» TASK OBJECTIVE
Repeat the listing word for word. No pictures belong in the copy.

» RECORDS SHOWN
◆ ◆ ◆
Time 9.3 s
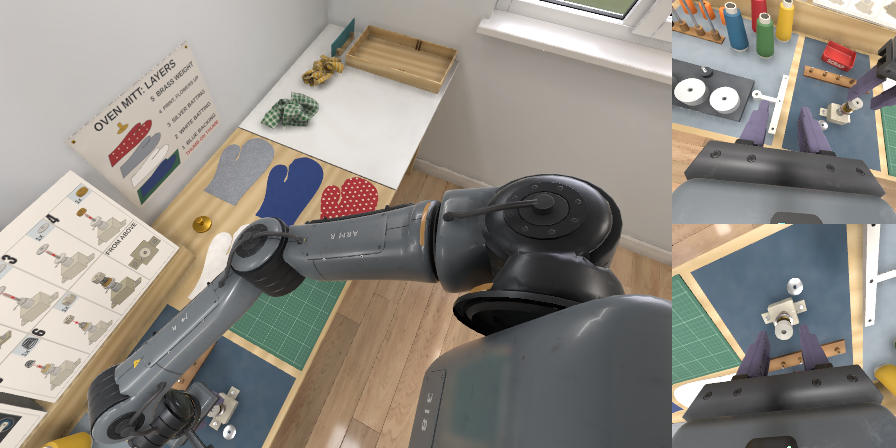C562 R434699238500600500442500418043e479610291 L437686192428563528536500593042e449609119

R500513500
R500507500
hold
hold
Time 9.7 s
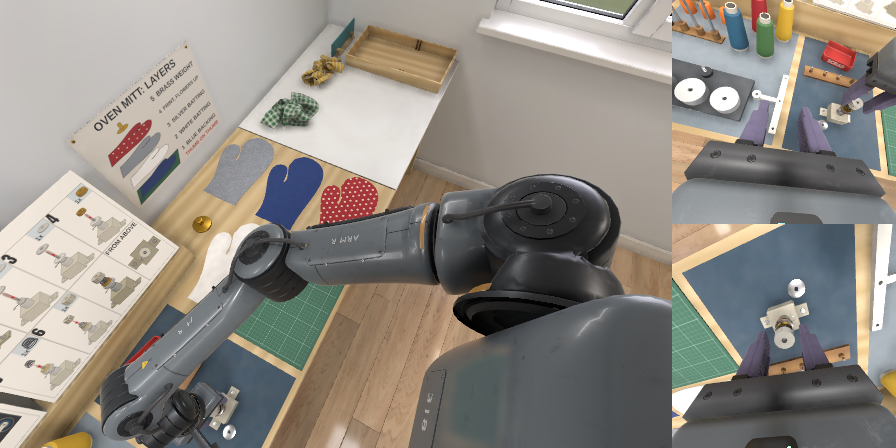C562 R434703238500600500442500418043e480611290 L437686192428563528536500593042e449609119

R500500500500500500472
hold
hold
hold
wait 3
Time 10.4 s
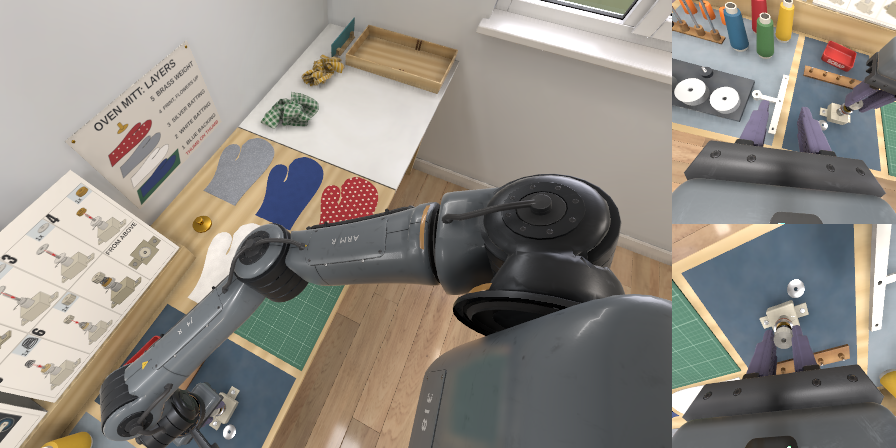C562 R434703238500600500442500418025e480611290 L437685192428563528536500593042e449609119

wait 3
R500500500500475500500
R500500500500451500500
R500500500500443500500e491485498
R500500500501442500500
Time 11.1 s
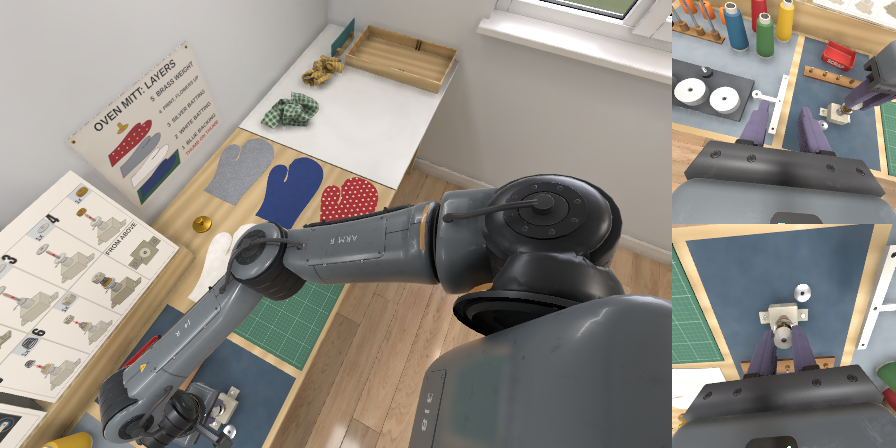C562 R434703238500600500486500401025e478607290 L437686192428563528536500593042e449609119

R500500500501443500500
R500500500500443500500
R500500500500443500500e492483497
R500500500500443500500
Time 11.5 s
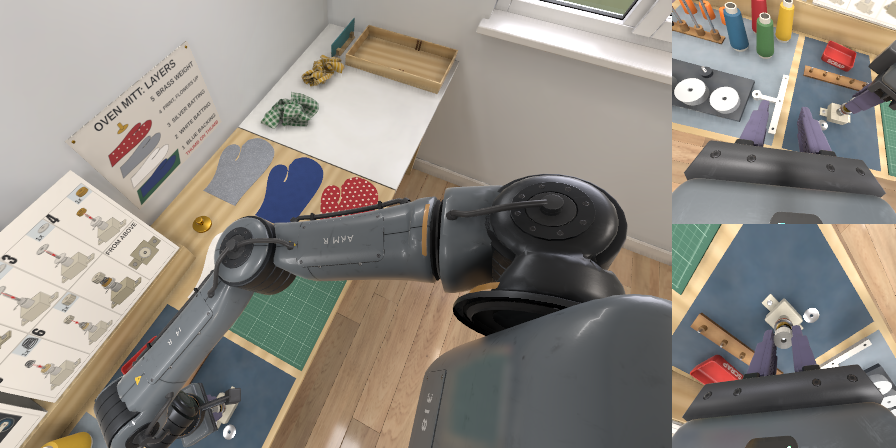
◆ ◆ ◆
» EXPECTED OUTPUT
Time 9.3 s
C562 R434699238500600500442500418043e479610291 L437686192428563528536500593042e449609119

R500513500
R500507500
hold
hold
Time 9.7 s
C562 R434703238500600500442500418043e480611290 L437686192428563528536500593042e449609119

R500500500500500500472
hold
hold
hold
wait 3
Time 10.4 s
C562 R434703238500600500442500418025e480611290 L437685192428563528536500593042e449609119

wait 3
R500500500500475500500
R500500500500451500500
R500500500500443500500e491485498
R500500500501442500500
Time 11.1 s
C562 R434703238500600500486500401025e478607290 L437686192428563528536500593042e449609119

R500500500501443500500
R500500500500443500500
R500500500500443500500e492483497
R500500500500443500500
Time 11.5 s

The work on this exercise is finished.